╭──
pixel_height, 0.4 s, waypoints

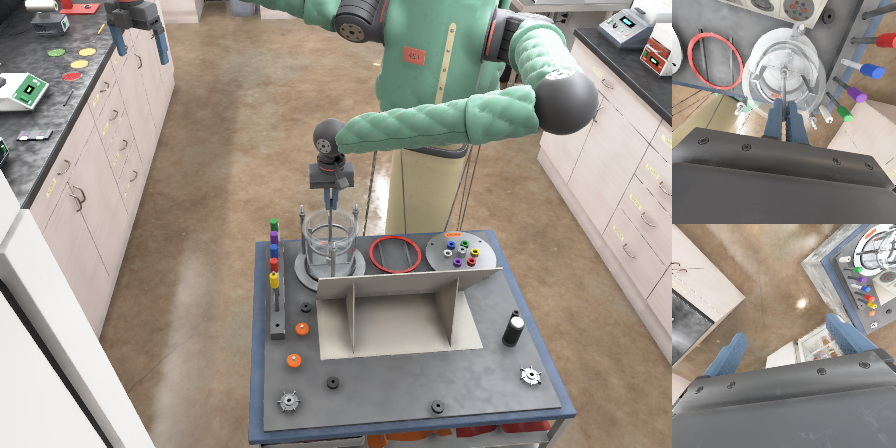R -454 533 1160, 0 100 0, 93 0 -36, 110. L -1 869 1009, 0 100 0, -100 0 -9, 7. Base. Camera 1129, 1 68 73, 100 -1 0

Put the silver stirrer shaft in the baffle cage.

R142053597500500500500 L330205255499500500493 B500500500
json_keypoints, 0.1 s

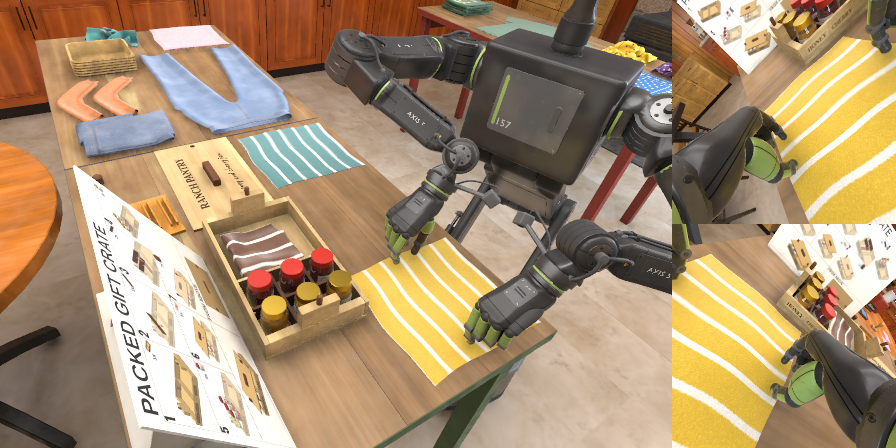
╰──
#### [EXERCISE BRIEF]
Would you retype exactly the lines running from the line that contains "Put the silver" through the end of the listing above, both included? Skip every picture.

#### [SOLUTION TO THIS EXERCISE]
Put the silver stirrer shaft in the baffle cage.

R142053597500500500500 L330205255499500500493 B500500500
json_keypoints, 0.1 s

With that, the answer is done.